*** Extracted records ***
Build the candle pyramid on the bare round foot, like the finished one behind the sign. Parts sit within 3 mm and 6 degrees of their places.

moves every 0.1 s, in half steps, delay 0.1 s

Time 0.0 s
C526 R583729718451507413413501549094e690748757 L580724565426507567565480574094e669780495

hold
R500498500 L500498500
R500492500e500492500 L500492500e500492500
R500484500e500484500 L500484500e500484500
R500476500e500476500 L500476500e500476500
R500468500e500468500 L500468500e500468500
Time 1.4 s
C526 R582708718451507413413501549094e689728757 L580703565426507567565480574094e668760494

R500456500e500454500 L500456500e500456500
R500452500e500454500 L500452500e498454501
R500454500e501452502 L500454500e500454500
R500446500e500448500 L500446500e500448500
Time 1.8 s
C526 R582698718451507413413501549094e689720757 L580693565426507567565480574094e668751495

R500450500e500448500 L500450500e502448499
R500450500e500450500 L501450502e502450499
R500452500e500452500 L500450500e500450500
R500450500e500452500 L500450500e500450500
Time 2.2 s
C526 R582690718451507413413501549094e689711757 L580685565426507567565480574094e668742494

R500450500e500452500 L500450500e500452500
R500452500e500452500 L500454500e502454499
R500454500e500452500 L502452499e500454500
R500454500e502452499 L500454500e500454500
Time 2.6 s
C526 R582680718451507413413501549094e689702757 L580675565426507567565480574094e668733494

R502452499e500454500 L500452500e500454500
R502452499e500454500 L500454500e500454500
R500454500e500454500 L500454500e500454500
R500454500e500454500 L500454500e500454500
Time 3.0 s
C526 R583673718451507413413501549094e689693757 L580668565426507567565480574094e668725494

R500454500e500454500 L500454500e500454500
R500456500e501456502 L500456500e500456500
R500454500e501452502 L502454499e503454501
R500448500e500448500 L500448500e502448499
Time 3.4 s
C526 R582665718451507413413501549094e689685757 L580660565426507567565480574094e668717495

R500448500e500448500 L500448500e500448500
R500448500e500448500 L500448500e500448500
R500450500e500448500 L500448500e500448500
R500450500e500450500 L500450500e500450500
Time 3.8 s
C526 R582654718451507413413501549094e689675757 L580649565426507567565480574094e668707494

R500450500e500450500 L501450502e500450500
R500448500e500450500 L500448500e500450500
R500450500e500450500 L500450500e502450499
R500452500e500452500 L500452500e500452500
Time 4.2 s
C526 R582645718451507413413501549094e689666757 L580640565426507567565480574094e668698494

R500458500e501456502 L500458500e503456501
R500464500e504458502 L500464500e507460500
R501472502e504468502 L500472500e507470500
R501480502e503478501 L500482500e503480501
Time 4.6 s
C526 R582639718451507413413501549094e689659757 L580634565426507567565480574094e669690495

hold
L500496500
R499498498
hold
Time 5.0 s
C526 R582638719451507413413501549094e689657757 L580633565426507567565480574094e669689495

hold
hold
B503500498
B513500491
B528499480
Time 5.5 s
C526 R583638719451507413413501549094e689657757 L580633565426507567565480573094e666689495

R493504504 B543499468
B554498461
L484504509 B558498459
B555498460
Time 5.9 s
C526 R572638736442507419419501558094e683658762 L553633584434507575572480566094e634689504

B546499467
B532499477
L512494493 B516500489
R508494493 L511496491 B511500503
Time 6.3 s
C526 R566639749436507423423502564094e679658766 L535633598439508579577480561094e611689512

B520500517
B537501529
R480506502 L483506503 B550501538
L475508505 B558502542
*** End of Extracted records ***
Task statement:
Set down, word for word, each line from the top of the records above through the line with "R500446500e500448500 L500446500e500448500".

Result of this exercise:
Build the candle pyramid on the bare round foot, like the finished one behind the sign. Parts sit within 3 mm and 6 degrees of their places.

moves every 0.1 s, in half steps, delay 0.1 s

Time 0.0 s
C526 R583729718451507413413501549094e690748757 L580724565426507567565480574094e669780495

hold
R500498500 L500498500
R500492500e500492500 L500492500e500492500
R500484500e500484500 L500484500e500484500
R500476500e500476500 L500476500e500476500
R500468500e500468500 L500468500e500468500
Time 1.4 s
C526 R582708718451507413413501549094e689728757 L580703565426507567565480574094e668760494

R500456500e500454500 L500456500e500456500
R500452500e500454500 L500452500e498454501
R500454500e501452502 L500454500e500454500
R500446500e500448500 L500446500e500448500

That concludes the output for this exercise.